Once getting accepted to the program, students don’t have to be in Los Angeles to attend class. They can join the group from all over the country.
So how does it work?
When Pensavalle enters the program on her computer, she starts a live session. The students on her roster enter the live session, similar to a chat room set-up. The list of students shows up on the left. Below, there is a text chat where students can contribute to the conversation by typing comments. Students’ faces show up in the center. “Picture the Brady Bunch,” said Pensavalle.
There is a space for presentation materials where she can post an agenda and her Power Point slides. On the right, she can upload files to share with her students. If a student wants to say something, or ask a question, a figure with a raised-hand shows up next to their name. Pensavalle said you can also have breakout sessions during a class. The program can randomize the small groups, or the professor can make the small groups. There’s even a place for coursework where students post their assignments when they are finished.

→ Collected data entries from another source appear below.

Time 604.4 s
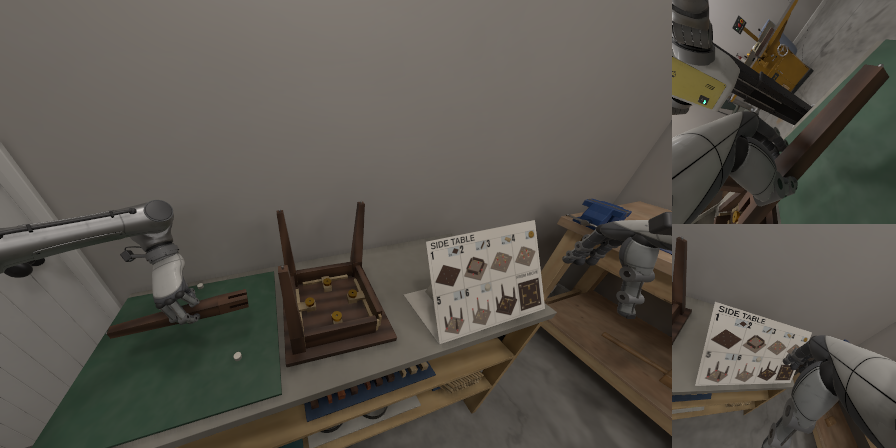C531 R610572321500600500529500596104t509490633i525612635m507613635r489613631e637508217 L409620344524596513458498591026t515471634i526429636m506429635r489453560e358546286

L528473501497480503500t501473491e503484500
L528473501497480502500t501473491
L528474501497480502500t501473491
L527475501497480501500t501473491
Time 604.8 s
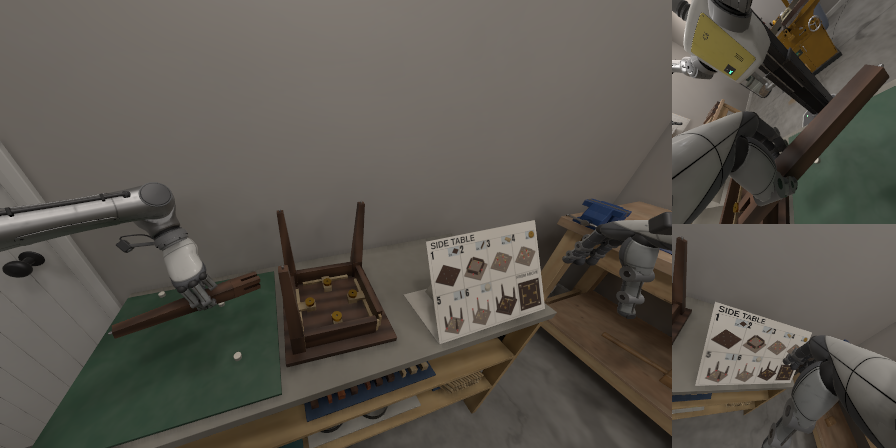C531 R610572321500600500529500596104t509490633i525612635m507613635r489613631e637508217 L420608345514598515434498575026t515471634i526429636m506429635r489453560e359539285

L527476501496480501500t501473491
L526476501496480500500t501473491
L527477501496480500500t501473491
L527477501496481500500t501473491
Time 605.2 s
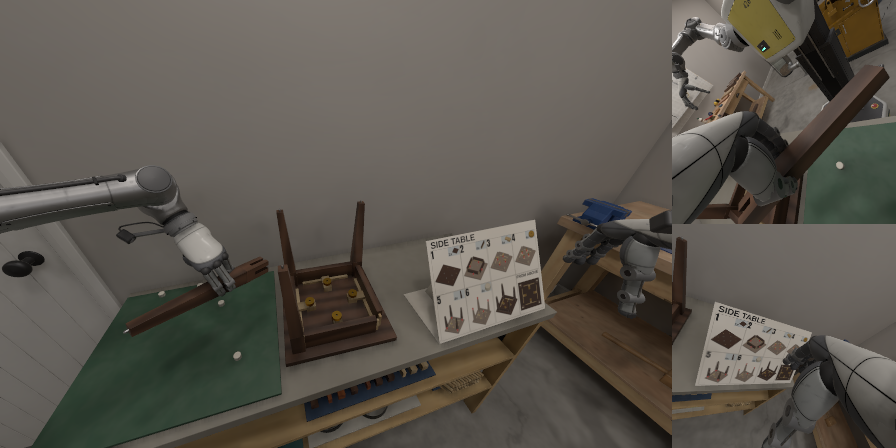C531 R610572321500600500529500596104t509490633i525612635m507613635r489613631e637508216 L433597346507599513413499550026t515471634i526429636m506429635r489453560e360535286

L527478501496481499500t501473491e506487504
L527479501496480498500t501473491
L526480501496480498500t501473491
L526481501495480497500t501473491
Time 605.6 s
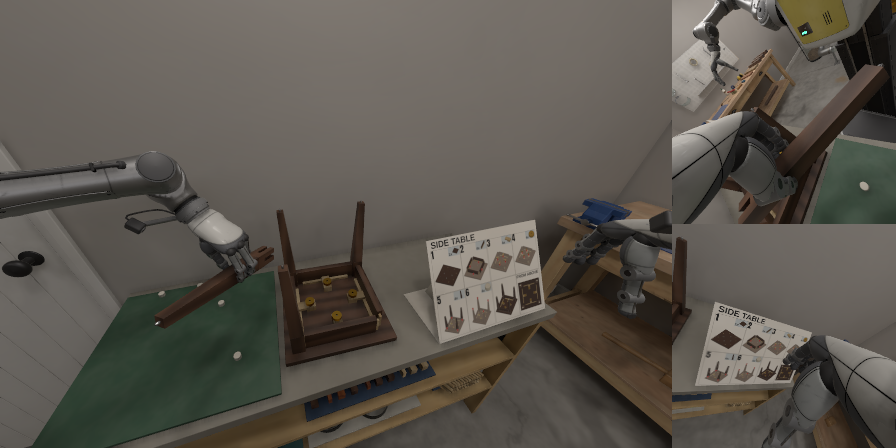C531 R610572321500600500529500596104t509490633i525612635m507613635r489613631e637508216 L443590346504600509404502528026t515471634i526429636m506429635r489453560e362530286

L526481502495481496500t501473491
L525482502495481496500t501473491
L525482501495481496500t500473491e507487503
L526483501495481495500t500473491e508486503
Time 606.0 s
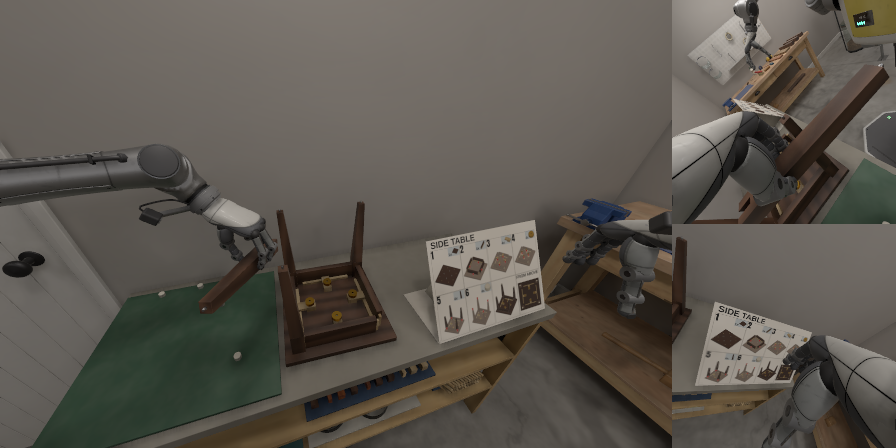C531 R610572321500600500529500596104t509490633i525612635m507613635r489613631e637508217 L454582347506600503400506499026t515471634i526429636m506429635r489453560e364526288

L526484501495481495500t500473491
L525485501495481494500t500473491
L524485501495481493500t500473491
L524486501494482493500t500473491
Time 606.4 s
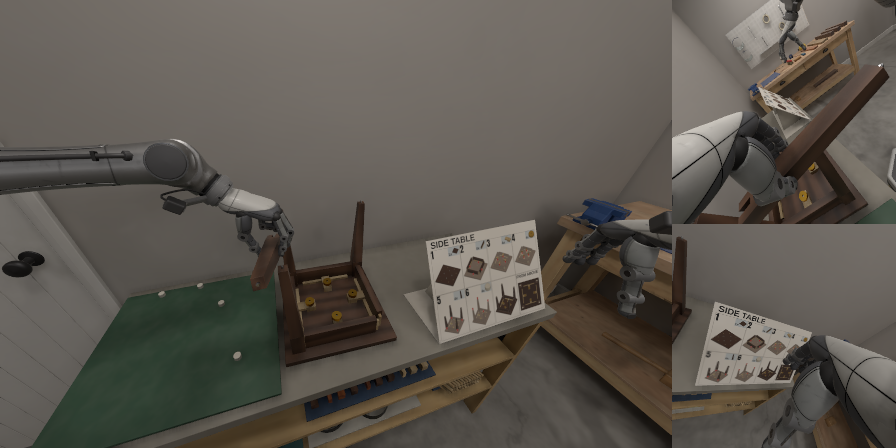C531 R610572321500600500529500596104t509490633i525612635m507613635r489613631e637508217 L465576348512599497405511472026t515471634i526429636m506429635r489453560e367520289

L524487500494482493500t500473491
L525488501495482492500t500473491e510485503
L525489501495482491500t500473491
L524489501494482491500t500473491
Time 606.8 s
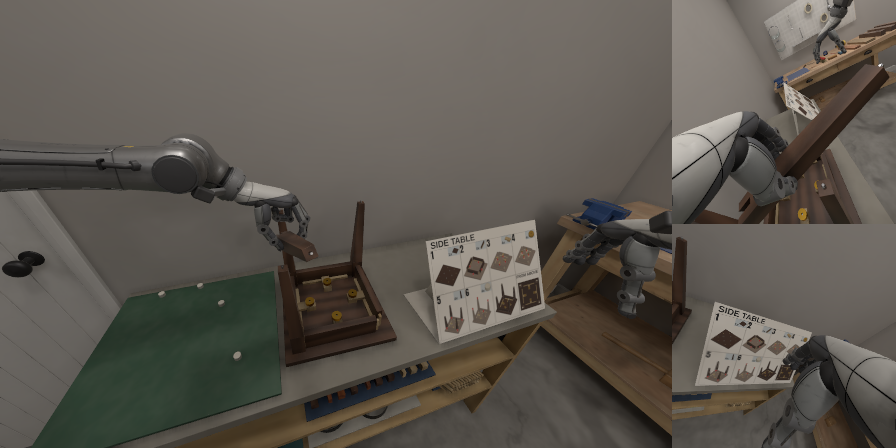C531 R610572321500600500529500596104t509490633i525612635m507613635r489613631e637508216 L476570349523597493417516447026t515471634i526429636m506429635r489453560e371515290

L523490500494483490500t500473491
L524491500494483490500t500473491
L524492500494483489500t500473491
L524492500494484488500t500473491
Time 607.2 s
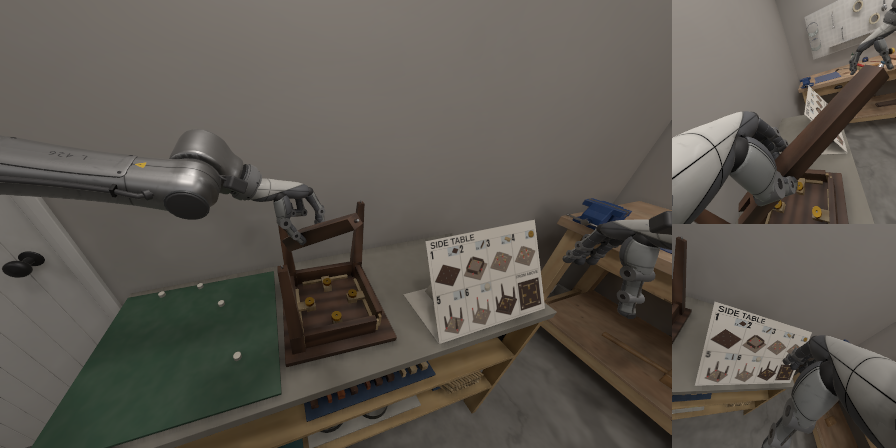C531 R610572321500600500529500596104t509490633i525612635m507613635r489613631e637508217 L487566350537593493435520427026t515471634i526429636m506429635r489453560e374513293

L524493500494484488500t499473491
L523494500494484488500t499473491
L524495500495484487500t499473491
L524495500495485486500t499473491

Students must still do field work throughout the program, and they complete a year of student-teaching in their place of residence. The application process to MAT@USC is identical to applying for USC’s on-campus teacher credential program.
Pensavalle thinks that the students who get their masters through the online program might use technology differently when they have classrooms of their own. “These students have to be technologically savvy. We use a lot of video - they send us a teaching video, a planning video, and a reflection video,” she said.
And sure - she admits that it is sometimes harder to teach from behind a screen. “It takes a different kind of energy to keep things going, in the classroom you can distribute that energy. Bu these are graduate students, so they want to be there,” said Pensavalle.
The question bouncing around the country in terms of education reform is teacher quality - how do we make sure that our teachers can prepare our kids to do great things? Not teacher quantity. USC can churn out a whole lot more teachers, but where does that leave the quality of teachers in the U.S.?
One question that lingers is whether the people who enroll in the online program will be 100 percent as committed - by default - to perfecting their craft, as those who come to in-person seminars. Will they feel just as eager to impress the classmates and professors they’ve never met, and therefore go the extra mile? No one can argue with USC’s reputation and rigor, but the results of the program remain to be seen.